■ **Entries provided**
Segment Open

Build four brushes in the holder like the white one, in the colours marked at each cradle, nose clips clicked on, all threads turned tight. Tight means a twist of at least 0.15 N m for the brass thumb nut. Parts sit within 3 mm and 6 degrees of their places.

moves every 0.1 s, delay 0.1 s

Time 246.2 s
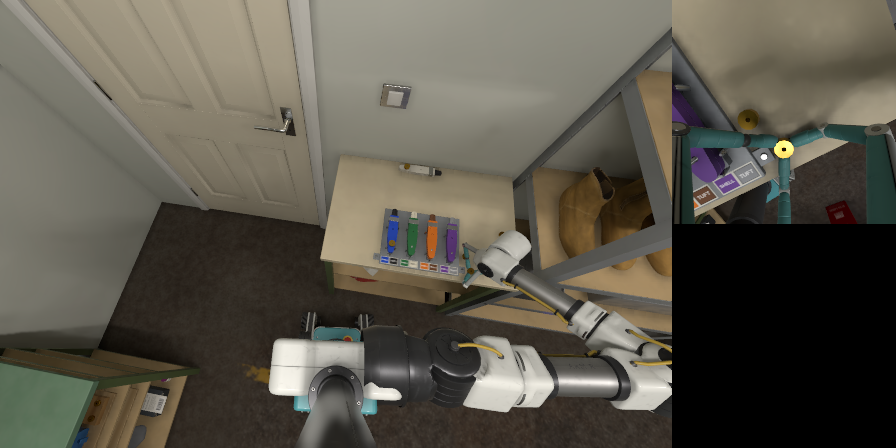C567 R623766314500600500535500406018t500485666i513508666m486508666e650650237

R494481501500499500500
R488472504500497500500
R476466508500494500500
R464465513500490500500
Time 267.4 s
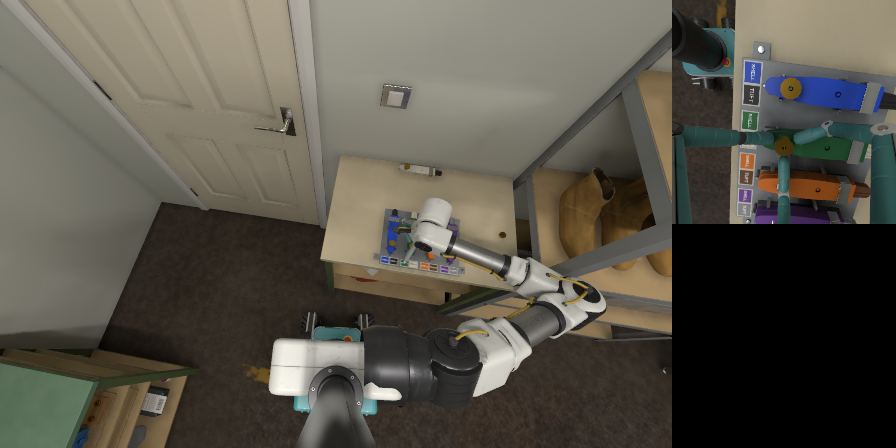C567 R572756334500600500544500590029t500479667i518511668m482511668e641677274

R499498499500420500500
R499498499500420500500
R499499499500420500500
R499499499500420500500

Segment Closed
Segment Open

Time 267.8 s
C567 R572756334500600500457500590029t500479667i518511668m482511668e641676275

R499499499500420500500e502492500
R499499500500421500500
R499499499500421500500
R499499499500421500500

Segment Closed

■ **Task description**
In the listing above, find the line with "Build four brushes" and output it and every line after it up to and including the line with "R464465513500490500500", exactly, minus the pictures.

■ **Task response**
Build four brushes in the holder like the white one, in the colours marked at each cradle, nose clips clicked on, all threads turned tight. Tight means a twist of at least 0.15 N m for the brass thumb nut. Parts sit within 3 mm and 6 degrees of their places.

moves every 0.1 s, delay 0.1 s

Time 246.2 s
C567 R623766314500600500535500406018t500485666i513508666m486508666e650650237

R494481501500499500500
R488472504500497500500
R476466508500494500500
R464465513500490500500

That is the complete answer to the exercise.